We solicit extended abstract submissions, as well as poster-only submissions. All accepted extended abstracts will also be invited to present a poster at the poster session, and select extended abstracts will be invited to contribute a talk. Posters will be presented at the socials, offering a platform for open discussion.

An extended abstract submission should take the form of a 3 pages long paper in PDF format using the NeurIPS style file. Author names do not need to be anonymised, and conflicts of interest in assessing submitted contributions will be based on authors' institution (reviewers will not be involved in the assessment of a submission by authors within the same institution).
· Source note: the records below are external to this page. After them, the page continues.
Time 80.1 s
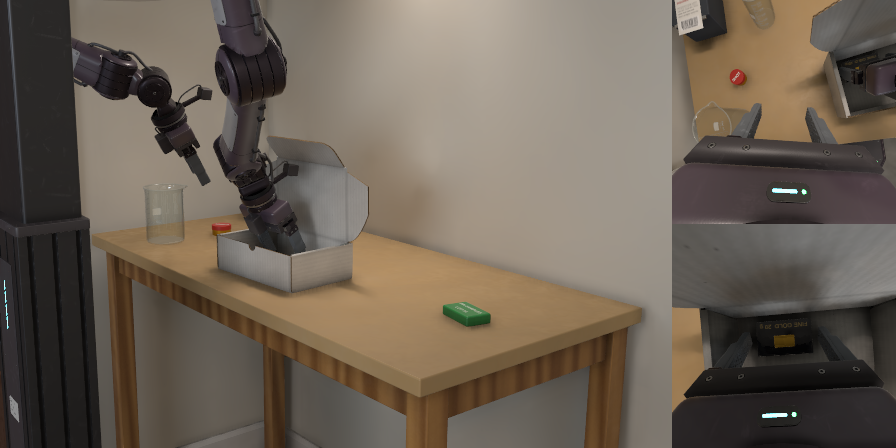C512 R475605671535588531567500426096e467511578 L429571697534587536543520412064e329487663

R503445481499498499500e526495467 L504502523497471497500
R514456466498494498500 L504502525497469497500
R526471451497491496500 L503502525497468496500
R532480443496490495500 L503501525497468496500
References may extend as far as needed beyond the 3 page upper limit. Submissions may extend beyond the 3 pages upper limit, but reviewers are not expected to read beyond the first 3 pages. If the research has previously appeared in a journal, workshop, or conference (including the NeurIPS 2021 conference), the workshop submission should extend that previous work. Dual submissions to ICLR 2021, AAAI 2021, and AISTATS 2021 are permitted.
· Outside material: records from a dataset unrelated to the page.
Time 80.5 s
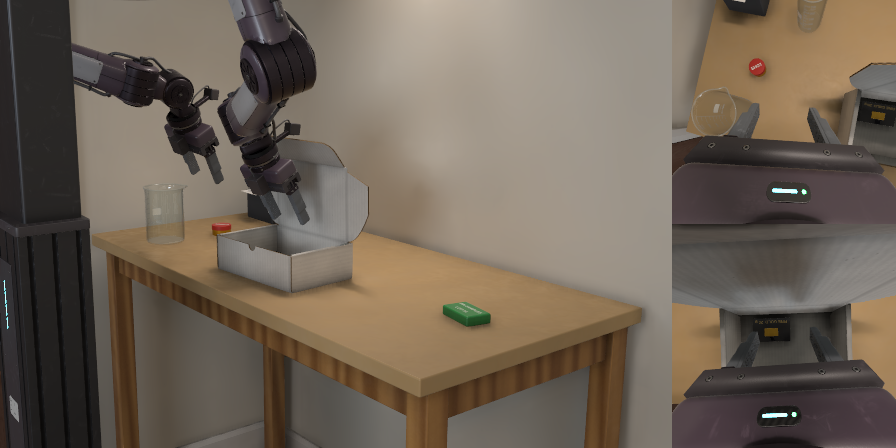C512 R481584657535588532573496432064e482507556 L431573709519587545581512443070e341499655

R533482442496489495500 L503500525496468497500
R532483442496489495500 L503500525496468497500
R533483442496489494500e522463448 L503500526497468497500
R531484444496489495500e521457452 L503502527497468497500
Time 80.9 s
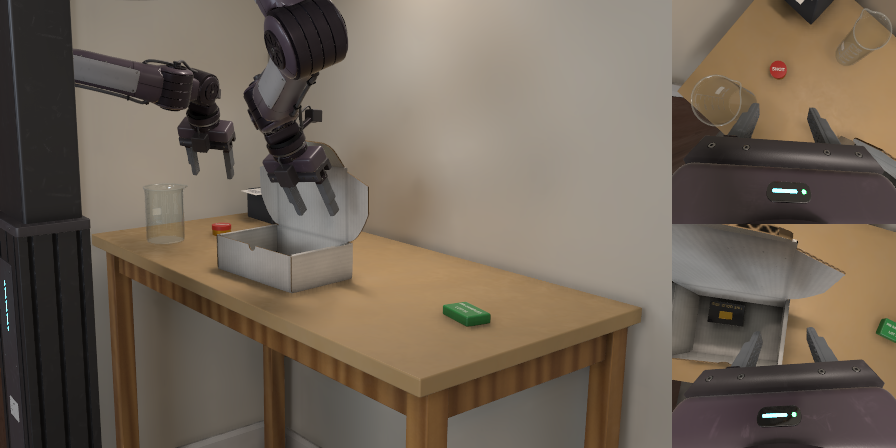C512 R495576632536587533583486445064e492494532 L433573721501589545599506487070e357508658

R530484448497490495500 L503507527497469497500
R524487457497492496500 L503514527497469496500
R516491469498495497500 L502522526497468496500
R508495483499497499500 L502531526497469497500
A poster-only submission should take the form of a poster in PDF format (1-page PDF of maximum size 5MB in landscape orientation). Attendees will only have regular computer screens to see it in its entirety, so please do not over-crowd your poster. The title should be on the top of the poster and use large fonts, as this is what will be shown to attendees as they approach your poster. Author names do not need to be anonymised during submission. A light-weight editorial review will be carried out, and only posters of no relevance to the community will be rejected. For poster-only submissions, you are welcome to submit research that has previously appeared in a journal, workshop, or conference (including the NeurIPS 2021 conference and AABI), as the aim of the poster presentation is to be a platform for discussions and to advertise your work with your colleagues.
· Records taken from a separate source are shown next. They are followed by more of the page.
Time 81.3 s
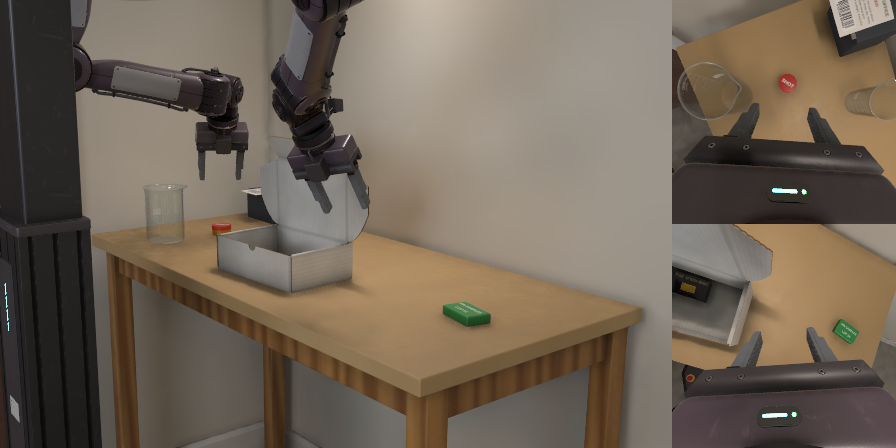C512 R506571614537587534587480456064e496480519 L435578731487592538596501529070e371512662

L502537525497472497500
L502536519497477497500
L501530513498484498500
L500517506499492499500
Extended abstracts should be submitted by Oct 8, 2021, AoE; submission page is here. Final versions will be posted on the workshop website (and are archival but do not constitute a proceedings). Notification of acceptance will be made before Oct 30, 2021, AoE. Posters should be submitted by Dec 1, 2021, AoE; submission page will be provided towards the date.

Key Dates:

  • Extended abstract submission deadline: Oct 8, 2021, AoE (submission page is here)
  • Acceptance notification: before Oct 30, 2021, AoE
  • Poster submission deadline: Dec 1, 2021, AoE (submission page will be provided towards the date)
  • Workshop: Tuesday, December 14, 2021

Please make sure to apply to the NeurIPS workshop registration to participate in the event.

Topics

  • Uncertainty in deep learning,
  • Applications of Bayesian deep learning,
  • Reliability of BDL techniques in downstream tasks,
  • Probabilistic deep models (such as extensions and application of Bayesian neural networks),
  • Deep probabilistic models (such as hierarchical Bayesian models and their applications),
  • Generative deep models (such as variational autoencoders),
  • Information theory in deep learning,
  • Deep ensemble uncertainty,
  • NTK and Bayesian modelling,
  • Connections between NNs and GPs,
  • Incorporating explicit prior knowledge in deep learning (such as posterior regularisation with logic rules),
  • Approximate inference for Bayesian deep learning (such as variational Bayes / expectation propagation / etc. in Bayesian neural networks),
  • Scalable MCMC inference in Bayesian deep models,
  • Deep recognition models for variational inference (amortised inference),
  • Bayesian deep reinforcement learning,
  • Deep learning with small data,
  • Deep learning in Bayesian modelling,
  • Probabilistic semi-supervised learning techniques,
  • Active learning and Bayesian optimisation for experimental design,
  • Kernel methods in Bayesian deep learning,
  • Implicit inference,
  • Applying non-parametric methods, one-shot learning, and Bayesian deep learning in general.